From frustration to celebration - The magic that comes when GraphQL and TypeScript work together
As a seasoned frontend engineer, you’ve likely encountered the recurring nightmare of API specifications changing without notice. The aftermath? Your once-flawless application in production now stands broken. Blame it on miscommunication or inadequate planning from the team, the reality remains — you’re left grappling with prolonged debugging sessions and sleepless nights.
On the other hand, backend developers often feel uncertain about modifying APIs, fearing potential disruptions to client applications. This anxiety can result in hesitancy, slowing down essential updates and affecting the overall development process.
In my journey as a tech lead, this scenario became an all-too-familiar tale, causing endless frustration and countless hours spent deciphering API alterations made or to be made. That changed when I discovered the magic that comes when GraphQL and TypeScript work together.
Tackling Common Challenges Head-On
Let’s go over some common challenges our team encountered when it came to API integration and maintenance:
Challenge 1: Guarding Against Field Removal
Imagine this scenario: during our journey, there was a moment when we intentionally removed a field from the schema. The big question was, how do you figure out which part of the client uses this field and what happens if you make this change? Text search is one way when developer is in the loop, but it’s not effective when you aim to automate the process.
Challenge 2: Safeguarding Against Changes in a Field
In a different scenario, we learned that validation shouldn’t only focus on removed fields; even changes to existing fields need a closer look.
For instance, when we chose to make the ‘author’ field in the ‘Post’ type nullable in the schema (for whatever reason), it led to an unexpected error in the frontend at runtime. This taught us the importance of being extra cautious to shield the frontend code from possible runtime errors.
What if the IDE could raise an error similar to the one below whenever there is a change in the API?

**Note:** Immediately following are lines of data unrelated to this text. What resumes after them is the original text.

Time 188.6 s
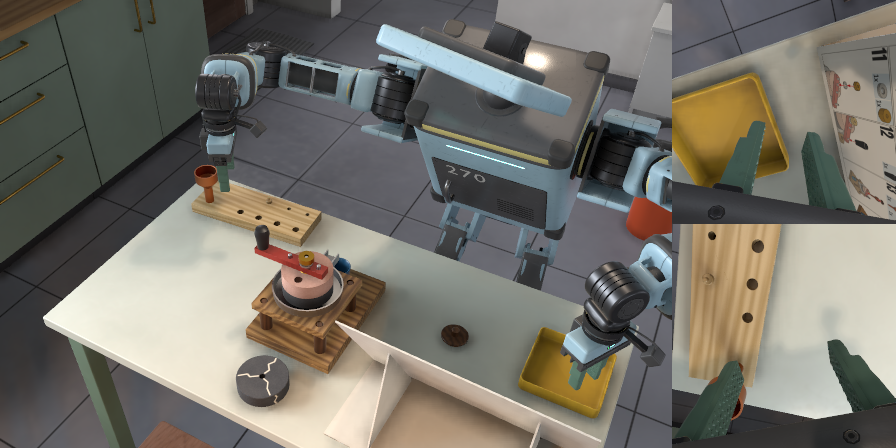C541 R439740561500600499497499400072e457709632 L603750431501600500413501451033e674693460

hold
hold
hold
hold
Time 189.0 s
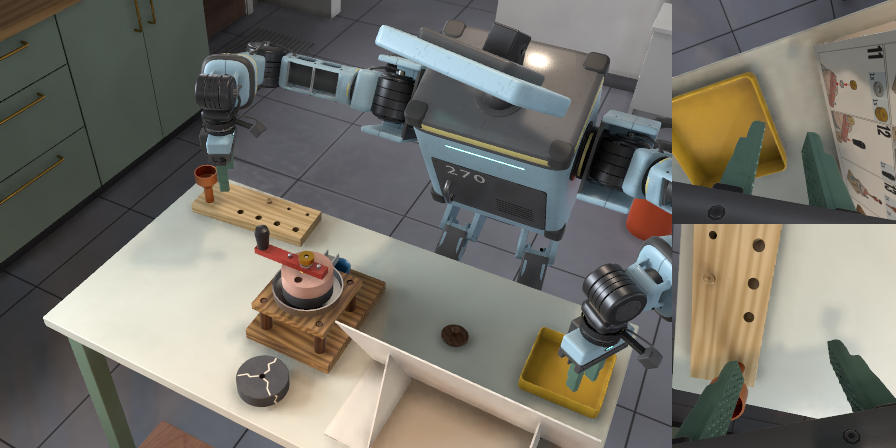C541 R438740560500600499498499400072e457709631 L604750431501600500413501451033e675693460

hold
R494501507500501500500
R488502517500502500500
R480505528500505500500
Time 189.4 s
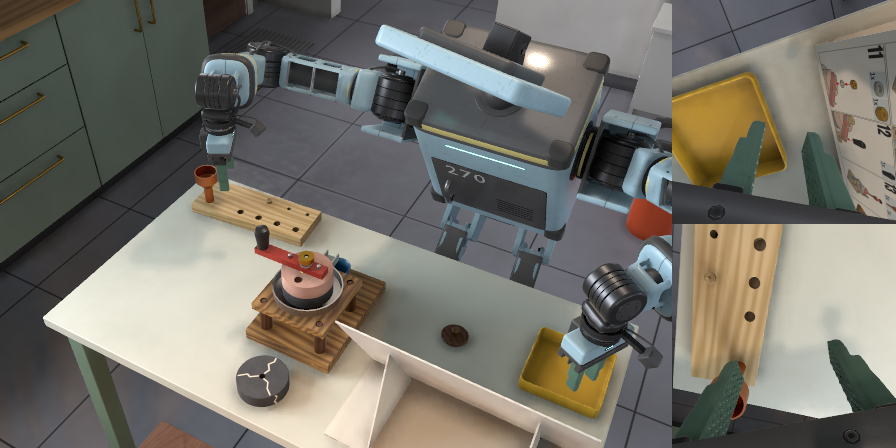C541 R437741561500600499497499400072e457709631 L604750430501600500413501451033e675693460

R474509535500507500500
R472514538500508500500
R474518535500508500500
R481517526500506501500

Safeguarding Against Changes in Type and Nullability
Challenge 3: Avoiding Pitfalls with Unfetched Fields
This scenario often goes unnoticed. Using a field from the original schema that’s not part of the GraphQL query should also ring alarms, as it’s the easiest way to cause issues in the frontend. We discovered it the hard way that generating typings for the entire schema works against this situation. So, the question arose: how can we ensure that only the fields we fetched are actually used by the client?
What if the IDE could raise an error similar to the one below whenever there is a change in the API?

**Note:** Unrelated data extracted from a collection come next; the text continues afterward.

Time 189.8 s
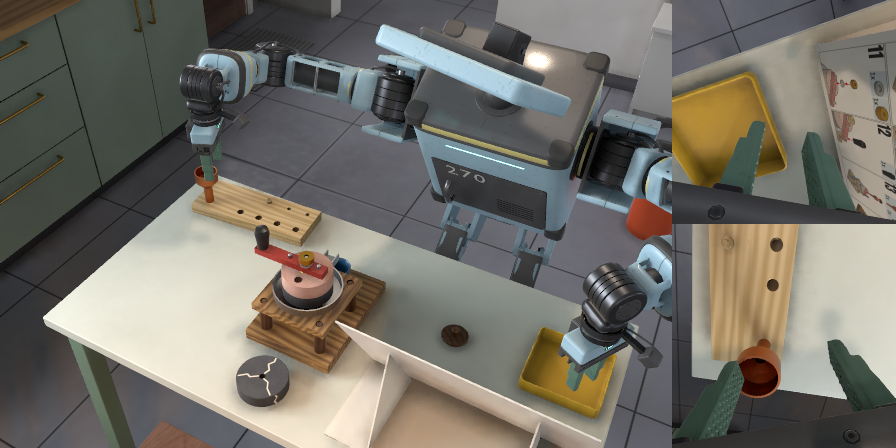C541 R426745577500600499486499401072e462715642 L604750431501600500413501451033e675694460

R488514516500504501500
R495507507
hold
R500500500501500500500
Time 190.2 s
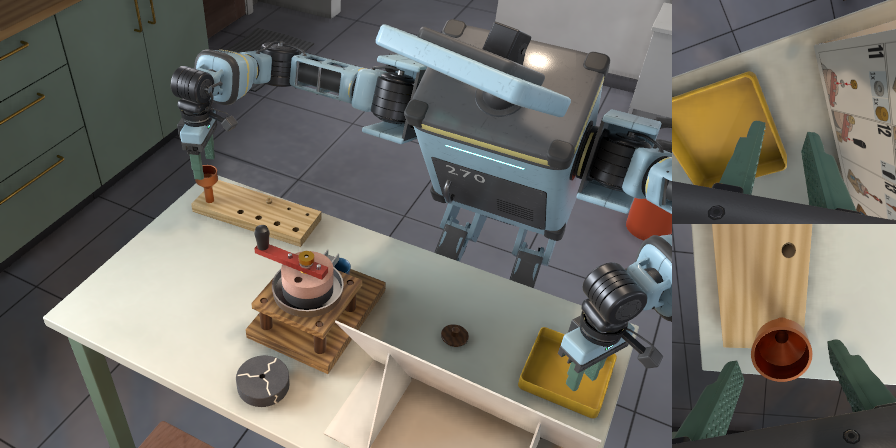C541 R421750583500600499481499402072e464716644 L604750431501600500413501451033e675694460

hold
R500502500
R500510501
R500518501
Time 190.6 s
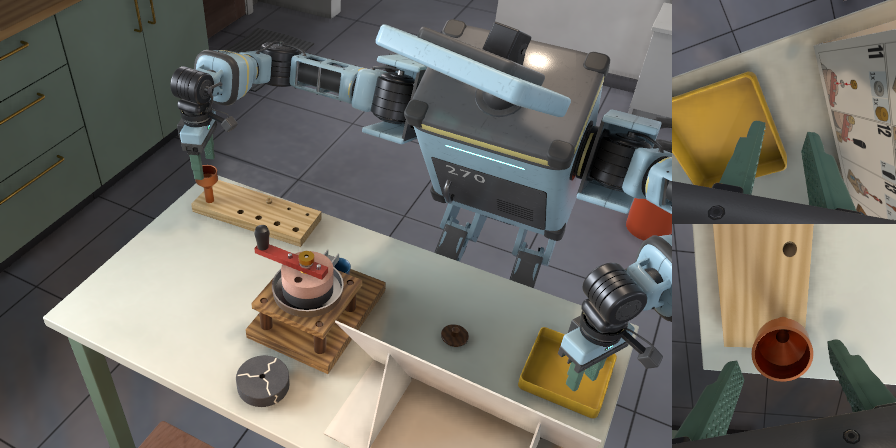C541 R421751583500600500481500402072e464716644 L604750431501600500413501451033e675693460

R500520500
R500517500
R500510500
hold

Avoiding Pitfalls with Unfetched Fields
Challenge 4: Keeping up with Input Changes
I’m willing to bet that if you’ve ever attempted to write a GraphQL query, you may have accidentally messed up the input type at least once. Our team faced this issue too, and it occurred quite frequently. The question arose: How can we generate and manage inputs from the schema without burdening the frontend developer? How can we ensure the name, type, and nullability stay in sync?
It was clear. The basic setup wasn’t enough.
As with most projects, we made sure to set up ESLint and TypeScript properly in our workspace. This ensured that our code received a check every time we made a small tweak. But that wasn’t sufficient. For the checks to be truly effective, the frontend code especially the code that interacts with the API should be strongly typed.
It’s time to answer the big question: how did we change the developer experience from frustration to celebration?
Our approach was three-fold
We revamped the development process with three simple moves that made a big impact. This three-fold approach not only enhanced collaboration but also significantly reduced the burden on our development team.
Step 1: One Home for All: We created a single home for both frontend and backend code — a mono-repo. No more juggling between repositories! This made sharing GraphQL schema easy. The backend team automated the schema updates, keeping expectation from both sides in sync.
Step 2: Tailored Typing for GraphQL: Instead of using generic typings from the entire schema, we made specific TypeScript typings for each query and mutation. This meant more accurate typing for each interaction with the API. This idea also aligns with GraphQL’s principle of fetching only what is necessary to optimally support your UI feature. We used a handy tool for quick and accurate typing generation.
Step 3: Enforcing Type-Checking Everywhere: We applied these typings consistently across our frontend. This wasn’t just a formality — it gave us a strong type-checking system. No more “as any” shortcuts! This ensured that our code stayed reliable and API-compatible. Additionally, we automated type-checking as part of PR review for efficiency.
Let’s break down each step.
Step 1: One Home For All
We created a single home for both frontend and backend code — a mono-repo. This made sharing GraphQL schema easy. In case of a monorepo, here is the typical file structure for my projects.
Typical project structure
The crucial element in this structure are the schema.gql
(at line 4) file which outlines the API structure, and the React hook use-post-query.gql.ts
(at line 16) that leverage GraphQL APIs.
Before we move forward, I’d like to address a point that often sparks discussion. Why did we choose a mono-repo?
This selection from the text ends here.